Suddenly the flow of sand grew violent. There was a muffled sound and then a pressure against his chest. He tried to look up to see what was happening, but he no longer had any sense of direction. He was only dimly aware of a faint milky light playing over him as he lay doubled up in the black splotch of his vomit.

PART II

11

«Jabu, jabu, jabu, jabu What sound is that? It's the sound of the bell. «Jabu, jabu, jabu, jabu What voice is that? It's the voice of the devil.»

The woman sang as if murmuring to herself, tirelessly repeating the same verses as she scooped the slime from the water jar.

When the song stopped, the sound of rice being ground came to his ears. He sighed gently, rolled over, and waited, his body tight with expectancy. Soon the woman brought a washbasin filled with water, probably to sponge off his body. His skin, which was puffy from sand and perspiration, was becoming inflamed. He lay there anticipating the cool, damp towel.

He had been in bed ever since he had fainted in the sand. For the first two days he had had a fever of around a hundred and had vomited constantly. But on the following day the fever had dropped and he had partially recovered his appetite. The basic cause was probably not the injury he had received in the sand avalanche, but the unaccustomed exertion he had kept up for so long, exposed to the direct rays of the sun. Anyway, in the long run, it hadn't amounted to much.

That was probably why he recovered so quickly. On the fourth day the pain in his legs and loins had almost gone away. On the fifth, except for a certain heaviness, no more symptoms were apparent.

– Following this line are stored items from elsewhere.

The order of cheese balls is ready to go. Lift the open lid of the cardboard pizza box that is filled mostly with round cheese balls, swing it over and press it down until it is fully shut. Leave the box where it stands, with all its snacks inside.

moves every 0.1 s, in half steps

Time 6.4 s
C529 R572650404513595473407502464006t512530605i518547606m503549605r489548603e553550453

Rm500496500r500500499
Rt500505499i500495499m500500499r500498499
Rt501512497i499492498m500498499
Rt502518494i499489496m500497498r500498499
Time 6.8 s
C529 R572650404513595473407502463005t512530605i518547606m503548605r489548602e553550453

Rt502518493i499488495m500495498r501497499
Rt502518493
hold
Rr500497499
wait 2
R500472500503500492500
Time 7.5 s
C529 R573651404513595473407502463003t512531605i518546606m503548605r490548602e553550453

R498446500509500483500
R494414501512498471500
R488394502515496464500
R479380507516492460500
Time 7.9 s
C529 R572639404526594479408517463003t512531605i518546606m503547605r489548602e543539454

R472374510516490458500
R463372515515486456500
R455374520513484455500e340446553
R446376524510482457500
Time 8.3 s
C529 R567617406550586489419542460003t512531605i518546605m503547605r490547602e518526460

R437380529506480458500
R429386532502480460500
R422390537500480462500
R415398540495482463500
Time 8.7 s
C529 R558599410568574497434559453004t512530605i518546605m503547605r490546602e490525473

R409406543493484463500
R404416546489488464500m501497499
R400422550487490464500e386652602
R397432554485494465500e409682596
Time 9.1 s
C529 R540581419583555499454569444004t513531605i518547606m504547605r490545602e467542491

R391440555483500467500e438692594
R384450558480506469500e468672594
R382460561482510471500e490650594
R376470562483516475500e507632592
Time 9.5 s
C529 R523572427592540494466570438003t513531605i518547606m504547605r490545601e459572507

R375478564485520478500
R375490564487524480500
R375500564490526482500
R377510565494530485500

Nevertheless, he stayed in bed, giving an outward show of being seriously ill; but of course there was motive and calculation in this. Naturally, he had not for a moment abandoned his plans for escape.

«Are you awake?»

She was calling to him timidly. Out of the corner of his half-closed eyes he noticed the roundness of her knee through her work trousers. He answered her with a wordless groan. Slowly squeezing out the towel in the dented brass washbasin, she asked: «How do you feel?»